Biden had difficulty raising funds, struggled to draw people to his rallies, and failed to gain traction against the high-profile candidacies of Barack Obama and Hillary Clinton. He never rose above single digits in national polls of the Democratic candidates. In the first contest on January 3, 2008, Biden placed fifth in the Iowa caucuses, garnering slightly less than one percent of the state delegates. He withdrew from the race that evening.

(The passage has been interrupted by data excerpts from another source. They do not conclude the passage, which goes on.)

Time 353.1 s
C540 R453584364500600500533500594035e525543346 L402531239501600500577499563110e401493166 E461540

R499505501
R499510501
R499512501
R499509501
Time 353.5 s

Despite its lack of success, Biden's 2008 campaign raised his stature in the political world. In particular, it changed the relationship between Biden and Obama. Although they had served together on the Senate Foreign Relations Committee, they had not been close: Biden resented Obama's quick rise to political stardom, while Obama viewed Biden as garrulous and patronizing. Having gotten to know each other during 2007, Obama appreciated Biden's campaign style and appeal to working-class voters, and Biden said he became convinced Obama was "the real deal".
Vice presidential campaigns
2008 campaign
In August 2008, Obama and Biden met in secret to discuss the possibility of a place for Biden in the Obama administration, and developed a strong personal rapport. On August 22, Obama announced that Biden would be his running mate. The New York Times reported that the choice reflected a desire for someone with foreign policy and national security experience. Others pointed out Biden's appeal to middle-class and blue-collar voters. Biden was officially nominated for vice president on August 27 at the 2008 Democratic National Convention in Denver.

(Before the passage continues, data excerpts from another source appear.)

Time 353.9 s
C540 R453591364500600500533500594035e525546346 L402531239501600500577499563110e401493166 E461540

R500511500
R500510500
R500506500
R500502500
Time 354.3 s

Biden's vice-presidential campaigning gained little media attention, as the press devoted far more coverage to the Republican nominee and then-governor of Alaska, Sarah Palin. Under instructions from the campaign, Biden kept his speeches succinct and tried to avoid offhand remarks. Privately, Biden's remarks frustrated Obama. "How many times is Biden gonna say something stupid?", he once angrily asked. Obama campaign staffers called Biden's blunders "Joe bombs" and kept Biden uninformed about strategy discussions, which irked Biden. Relations between the two campaigns became strained for a month, until Biden apologized to Obama and the two built a stronger partnership.
As the 2008 financial crisis reached a peak in September 2008, and the proposed Emergency Economic Stabilization Act of 2008 became a major factor in the campaign, Biden voted for the $700 billion Emergency Economic Stabilization Act of 2008, which passed in the Senate. On October 2, he participated in the vice-presidential debate with Palin at Washington University in St. Louis. Post-debate polls found that while Palin exceeded many voters' expectations, Biden had still won the debate overall. On November 4, Obama and Biden were elected.
As Biden was running for vice president, he was also running for reelection to the Senate, as permitted by Delaware law. Having been reelected to the Senate as well as the vice presidency, Biden made a point of not resigning from the Senate before he was sworn in for his seventh term in January 2009. He resigned from the Senate on January 15.